We’re fortunate to live in New York City, where diversity is kind of built in to the modern life, so here’s an interesting challenge: we have these occasional requests for inquiries, like can we do a show on LGBT or can we do a show on women in STEM. I use my full energy to resist that because the absence of representation becomes the topic rather than the representation of an underserved group.

The tokenization of certain people, whether women or minorities, is something Tyson says he's noticed a lot in television sitcoms. "If there was a black person, there had to be some scripted reason for them being black." StarTalk directly combats that tokenization by relying on experts and their scientific expertise, rather than their gender or skin color. Tyson tells Bustle how he tries to achieve that:

I’d rather just have a transgender person in the studio commenting with his or her expertise. I don’t have to have a conversation [about it]; it’s there. It’s there because they achieved this [expertise]. The fact that I’m not asking them what it’s like to be transgender, it’s 'Tell me about what the black hole is doing at the center of the galaxy,' And that way it shifts [the discussion] completely.

It's no surprise that Tyson's StarTalk has achieved a seamless integration of diverse voices in its third season, as he's clearly someone who's long respected women and all types of geeks in his field.

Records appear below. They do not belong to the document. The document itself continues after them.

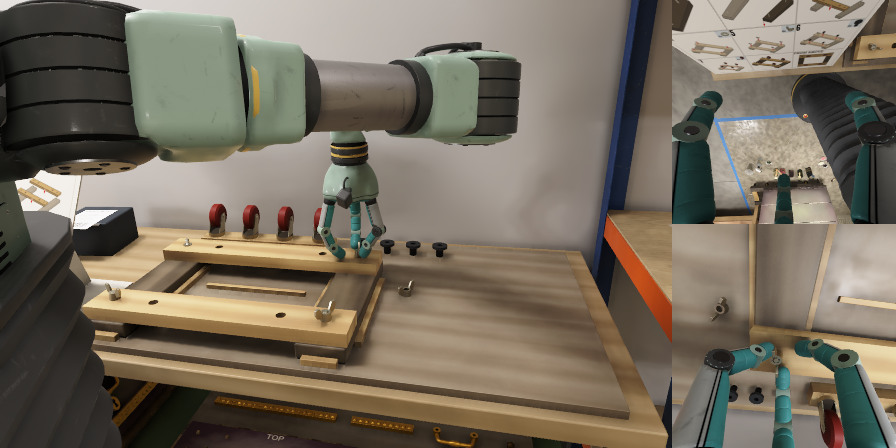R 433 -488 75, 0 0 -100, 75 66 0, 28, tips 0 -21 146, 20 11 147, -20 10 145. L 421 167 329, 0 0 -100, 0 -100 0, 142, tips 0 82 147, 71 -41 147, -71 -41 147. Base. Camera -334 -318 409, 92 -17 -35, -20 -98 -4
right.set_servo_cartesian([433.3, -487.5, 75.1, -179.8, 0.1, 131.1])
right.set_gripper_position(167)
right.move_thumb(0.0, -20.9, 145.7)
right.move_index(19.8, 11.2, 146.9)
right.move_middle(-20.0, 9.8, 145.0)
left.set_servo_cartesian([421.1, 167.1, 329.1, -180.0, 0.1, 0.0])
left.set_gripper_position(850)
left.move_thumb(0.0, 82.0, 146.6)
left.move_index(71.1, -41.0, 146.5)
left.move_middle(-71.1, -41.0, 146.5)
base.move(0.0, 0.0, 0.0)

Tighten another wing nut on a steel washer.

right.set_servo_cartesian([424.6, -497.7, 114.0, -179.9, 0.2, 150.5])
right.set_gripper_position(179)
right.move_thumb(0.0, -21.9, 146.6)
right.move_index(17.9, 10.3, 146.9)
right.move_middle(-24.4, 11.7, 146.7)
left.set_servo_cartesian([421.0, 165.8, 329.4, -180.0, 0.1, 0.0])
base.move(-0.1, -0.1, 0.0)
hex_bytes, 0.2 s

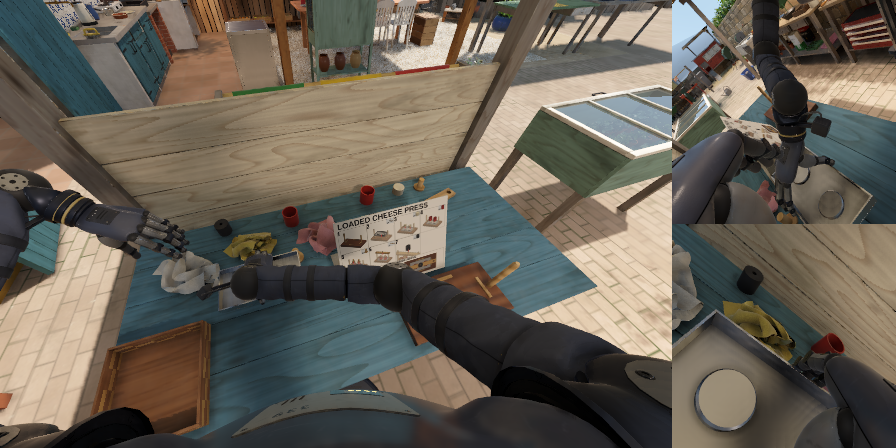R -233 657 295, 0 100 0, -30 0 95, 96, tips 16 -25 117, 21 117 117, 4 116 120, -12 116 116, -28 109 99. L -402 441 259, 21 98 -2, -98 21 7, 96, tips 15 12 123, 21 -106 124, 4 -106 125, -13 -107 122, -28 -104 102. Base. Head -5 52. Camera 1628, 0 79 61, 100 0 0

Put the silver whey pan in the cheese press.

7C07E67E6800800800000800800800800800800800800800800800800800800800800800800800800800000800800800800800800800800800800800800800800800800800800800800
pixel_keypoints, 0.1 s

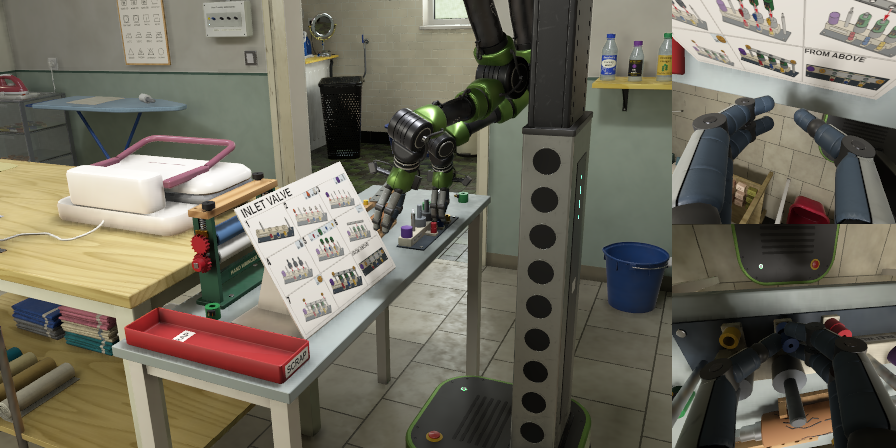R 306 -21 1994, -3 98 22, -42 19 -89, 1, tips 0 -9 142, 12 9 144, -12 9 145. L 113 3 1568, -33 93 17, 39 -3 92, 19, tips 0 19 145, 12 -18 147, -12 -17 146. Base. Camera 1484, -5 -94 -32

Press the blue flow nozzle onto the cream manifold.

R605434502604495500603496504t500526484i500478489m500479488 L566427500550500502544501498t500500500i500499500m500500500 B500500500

Tyson tells Bustle that Dava Sobel — the author of The Glass Universe, which explores the women in astrophysics who, at the turn of the century, discovered how stars work — is one of his highly regarded role models. "My field has very deep roots in not only the relationship between women and calculus discovery, but the evolution of the roles they would play over the decades," Tyson says. "Right now, we still want to improve the numbers, but we have very visible, powerful women in my field."

Because of this, Tyson says he likes to do things "by example rather than by preaching," and the range of guests on StarTalk Season 3 are a great example for women and geeks everywhere who maybe haven't fit the traditional "science geek" mold throughout history.